“All cruelty springs from weakness.” —Seneca, 4BC-AD65
I think most of us have found ourselves on the receiving end of adult bullying – perhaps it’s your boss at the office, or maybe it’s a manipulative friend, or an abusive boyfriend. Today, we see toxic behavior in the forums and in the comments section of social media posts. This poison spreads and penetrates all of us in big ways.
Just last night, I received a handful of hateful comments on Soul & Scribble. I was essentially laughed at. I was judged for living in a shelter – that I was hardly qualified to give advice and write about the topics I am passionate about because I, apparently, suck at life. Bigoted statements were made. Pain was inflicted. And, I was hurt.
Unfortunately, this ignorance is the same exact ignorance felt by the entire homeless community – it is the stigma that we’re stupid, irresponsible, and make bad choices. That we’re bums, degenerates, and unworthy of basic human rights, respect, and dignity.
What’s even worse? These comments are suspected to have come from an acquaintance I once admired and respected. A fellow writer, in fact. For the better half of a year, myself, as well as numerous others, have been at the receiving end of such behavior, coming from this old friend of mine.
Suffering at the hands of an adult bully can become very consuming, even drowning, if not addressed early on. “Bullying takes a real and profound toll on stress levels, self-confidence, and even our grasp on reality if the bullying is prolonged and unfettered…” says author Ellen Hendriksen, PhD, a clinical psychologist at Boston University’s Center for Anxiety and Related Disorders.
In How to Successfully Handle Aggressive, Intimidating, and Controlling People, author Preston Ni M.S.B.A. shares key ways in successfully handling adult bullies. One of the first steps is knowing your fundamental human rights – this way, you can know when they’re being violated.
Some of our fundamental human rights are as followed:
You have the right to be treated with respect.
You have the right to express your feelings, opinions, and wants.
You have the right to set your own priorities.
You have the right to say “no” without feeling guilty.
You have the right to have opinions different than others.
You have the right to take care of and protect yourself from being threatened physically, mentally or emotionally.
You have the right to create your own happy and healthy life.
A close friend and I were once mutual friends with this bully. Over a year ago, his behavior changed drastically and he became the toxic person in our friend group. His once friendly and kind demeanor turned oppressive, abusive, and tyrannical. He continued to treat my close friend poorly for the majority of their remaining friendship. Because I attempted to speak out about it, I soon became his enemy, completely removed from his life, and have remained so ever since. Until now, I continue to watch him wreak havoc in the lives of those who care about him most, and he remains unpunished for his vile, disgusting, and quite unacceptable behavior.
So, I’m sure by now you’re asking yourself why I didn’t try to stop him. Well, it’s easier said than done!
Unfortunately, from the very beginning, I did the one thing I wasn’t supposed to do, and that was ignore it. Again, Dr. Hendriksen explains that we must call out the bad behavior when it happens, and that it is essentially the most important rule in dealing with a bully. You guessed it – no one has ever, not once, addressed this bully’s behavior directly – certainly not when it started. Hundriksen also stresses the power of “strength in numbers”. Again, we failed. Although many of our peers shared the same sentiment towards the situation, we were all too afraid to act. It did not take long before cowering in fear, obedience, and walking on eggshells was the norm.

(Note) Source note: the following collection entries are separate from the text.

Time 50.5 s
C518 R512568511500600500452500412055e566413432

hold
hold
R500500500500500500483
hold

Months later, we tried to “dish it out”, mediate the situation, and problem solve. To no one’s surprise, the bully was disinterested. In fact, Hundriksen would have also advised against this. Odd you might think, right? Well, studies have shown that mediation does not work on bullies, and it makes quite a lot of sense too. According to Hundriksen, “Mediation is great for resolving conflict, but conflict implies equality and a desire on both sides to come to a solution. By contrast, the bully has nothing to gain from mediation.” The bully does not care about you. The bully does not respect you. The bully is a bully – remember that.
The biggest piece of advice from any expert is this: Get out. It is my best piece of advice to you as well. If you can deflate the bully early on, do it. If not, leave early.

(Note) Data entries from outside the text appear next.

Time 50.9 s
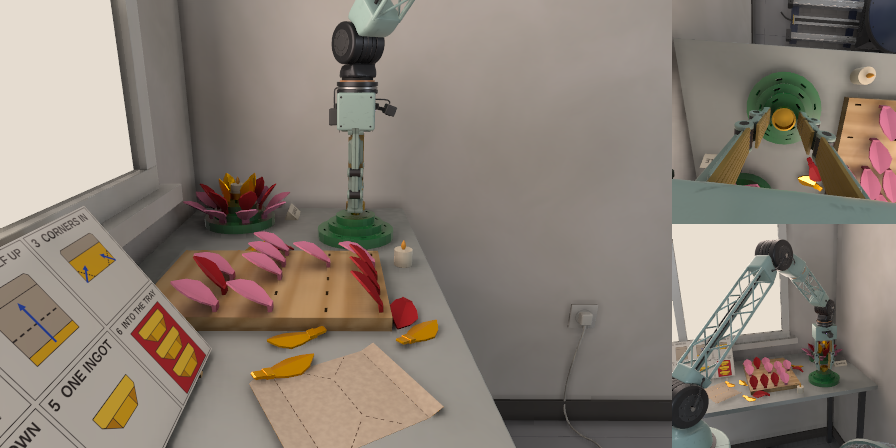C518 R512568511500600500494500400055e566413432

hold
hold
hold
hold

If I had the emotional strength at the time, I would have encouraged my dear friend to do the same. But, I admit, as weak as any bully is, I am weak too. Even now, the pain inflicted remains, and I reflect on those moments with despair. My bully was one of the best. He hit me where it hurt most, when I was going through some of the hardest months of my life, and kicked me when I was down. In my most venerable time, he attempted to turn a friend, a woman I consider my sister, against me and continues to do so now. If I were to go back, I would have prayed for an ounce of strength to defend myself, my dearest friend, and all those who suffered with us.